Elsewhere, Continue, the startup behind the eponymous open source coding assistant, took a similar step by introducing metrics for its cloud-based agents inside its Mission Control interface. While Continue had previously exposed basic usage data, the upgrade centralized those signals into a dedicated control plane for teams running agents at scale.

These updates reflect a growing effort to make cloud-based coding agents easier for teams to evaluate, particularly as they move into production use. As more engineering work is delegated to automated systems, organizations want clearer ways to understand what those agents are doing and how their output fits into day-to-day development.

“Engineering teams adopt automation when we trust the output, and trust requires visibility,” Continue’s senior developer advocate Bekah Hawrot Weigel said. “As more organizations move toward cloud-hosted AI agents and Continuous AI, the same questions kept coming up.”
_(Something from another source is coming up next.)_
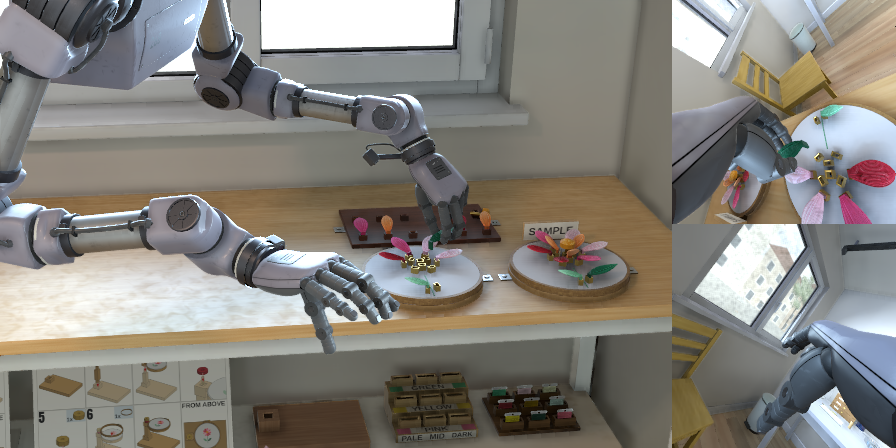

These questions centered on what cloud-based agents are actually accomplishing over time, which automated workflows are producing tangible engineering output, and how teams should evaluate the return on investment as these systems become part of the development pipeline.

“Metrics makes all of this visible,” she continued.
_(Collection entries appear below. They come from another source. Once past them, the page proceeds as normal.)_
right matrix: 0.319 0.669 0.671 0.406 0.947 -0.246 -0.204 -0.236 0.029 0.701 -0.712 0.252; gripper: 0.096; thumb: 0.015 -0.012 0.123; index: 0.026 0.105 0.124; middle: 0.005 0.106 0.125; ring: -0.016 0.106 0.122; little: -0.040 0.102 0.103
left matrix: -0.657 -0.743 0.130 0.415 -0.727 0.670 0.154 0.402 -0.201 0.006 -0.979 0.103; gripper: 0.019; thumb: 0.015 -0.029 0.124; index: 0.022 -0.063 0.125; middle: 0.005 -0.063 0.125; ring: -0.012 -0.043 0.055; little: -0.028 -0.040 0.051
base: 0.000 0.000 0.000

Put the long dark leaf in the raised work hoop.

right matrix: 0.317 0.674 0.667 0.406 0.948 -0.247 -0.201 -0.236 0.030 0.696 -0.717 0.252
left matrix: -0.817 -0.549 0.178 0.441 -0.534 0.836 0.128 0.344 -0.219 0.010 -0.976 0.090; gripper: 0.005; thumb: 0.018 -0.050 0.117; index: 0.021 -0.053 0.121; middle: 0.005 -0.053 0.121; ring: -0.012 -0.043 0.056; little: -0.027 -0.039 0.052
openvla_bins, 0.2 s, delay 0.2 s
Cloud observability: A blueprint for agent metrics

It’s worth noting that GitHub’s dashboards and APIs surface activity generated by Copilot inside GitHub’s own environment, while Continue’s metrics reflect the behavior of agents running through its cloud platform. No surprises there.

But there is historical precedence for what could come next, with this kind of first-party visibility typically appearing as platforms reach a certain level of operational maturity. In cloud infrastructure, providers such as Amazon Web Services, Microsoft Azure, and Google Cloud began exposing usage, reliability, and cost data through tools like CloudWatch, Azure Monitor, and Google Cloud Monitoring once their services became core production dependencies for enterprises. Managed machine learning platforms followed a similar trajectory, evidenced through the likes of SageMaker, Vertex AI, and Azure Machine Learning. In each case, metrics emerged alongside enterprise expectations around governance, reporting, and accountability.

Agent metrics fit naturally into that same arc. As AI-driven systems become more embedded in day-to-day development, organizations want clearer insight into how those systems are behaving and how widely they are being used. Dashboards and APIs provide a practical way to surface that information and connect it to existing administrative and reporting processes.

Over time, cloud observability expanded beyond single-provider views as organizations adopted multi-cloud and hybrid environments. Tools such as Datadog, Prometheus, and OpenTelemetry emerged to aggregate metrics, logs, and traces across clouds and on-prem infrastructure, rather than tying visibility to a single provider’s runtime.

A similar dynamic may emerge around AI agents as teams deploy multiple agents and automation tools in parallel. Rather than instrumenting execution inside a specific agent runtime, higher-level approaches focus on the points where agent activity becomes visible to the rest of the engineering system.

Open source projects such as Git-ai reflect that approach by operating at the repository and workflow level. Instead of tracking how an agent reasons internally or which tools it invokes, Git-ai focuses on what ultimately changes in a codebase: which commits were influenced by AI, how automated contributions move through pull requests, and how agent-driven changes evolve over time. By anchoring observability at the Git layer, it becomes possible to analyze AI activity across different agents and tools using a shared frame of reference.

In that sense, vendor-provided metrics and repository-level observability address different questions. Platform dashboards help organizations understand how specific agents behave inside managed environments, while higher-level tooling looks at outcomes that persist beyond any single runtime. As agent adoption broadens, both perspectives are likely to coexist, serving complementary roles rather than collapsing into a single view.